Winston Wang, son of Taiwan plastics tycoon Wang Yung-ching, said yesterday that he expects China's financial, insurance, securities and telecommunications industries to gradually open up to Taiwanese and foreign investors.
At a seminar on Guangzhou-Taiwan trade cooperation attended by over 400 Chinese and Taiwanese entrepreneurs, Wang said that China's liberalization measures will attract Taiwanese to invest even more in China.
Wang, who is chairman of the Hung Jen Group, said that China's import, export, wholesale, retail, maintenance, storage and transportation industries will also become gradually available to foreign investors now that it has entered the WTO.
If Taiwan can also relax restrictions on Chinese investments, bilateral trade can be expected to benefit by increased commercial and economic exchanges, he said.

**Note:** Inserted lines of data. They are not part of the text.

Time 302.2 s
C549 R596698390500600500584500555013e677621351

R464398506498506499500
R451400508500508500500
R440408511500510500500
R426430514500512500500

Wu Chen-chang, head of an association for Taiwanese-funded businesses in Guangzhou, said that despite the impact of WTO entry for both sides of the Taiwan Strait on companies in both Taiwan and China, it is also an opportunity to pressure these companies to boost their competitiveness, develop new products and improve management standards. Guangzhou Mayor Liu Shusen said that his city is one of the first cities in China to open up more of its service sector to outside investors, particularly with regard to telecommunications, retail, insurance and travel.
"The liberalization of these sectors will undoubtedly bring about a new stage of development in Guangzhou-Taiwan commercial cooperation," Liu said.
The purpose of the two-day seminar is to discuss how Guangzhou and Taiwan can combine their strengths in industry and agriculture, as well as how the two sides can work together in the electronics and information, automotive and spare parts, plastics and refined petrochemicals, and agricultural, floral and processed food sectors, he said.
According to a Chinese tariffs and customs official, Beijing has already begun undergoing customs reforms to conform to WTO regulations and help promote cross-strait trade exchanges.
Meanwhile, a growing number of Taiwan companies relocate to China are seeking listings in local bourses, business sources said.
Unwritten rules and non-legal binding practices in China often take the place of clear regulations, presenting major difficulties for potential foreign investors, Wang said. The stock prices of companies listed in China cannot be more than 20-fold higher than their price-earning ratios.
Wang told Guangdong government officials at the seminar that such rules do exist and stressed that it will be very hard to attract foreign investors due to the low profits available from existing practices.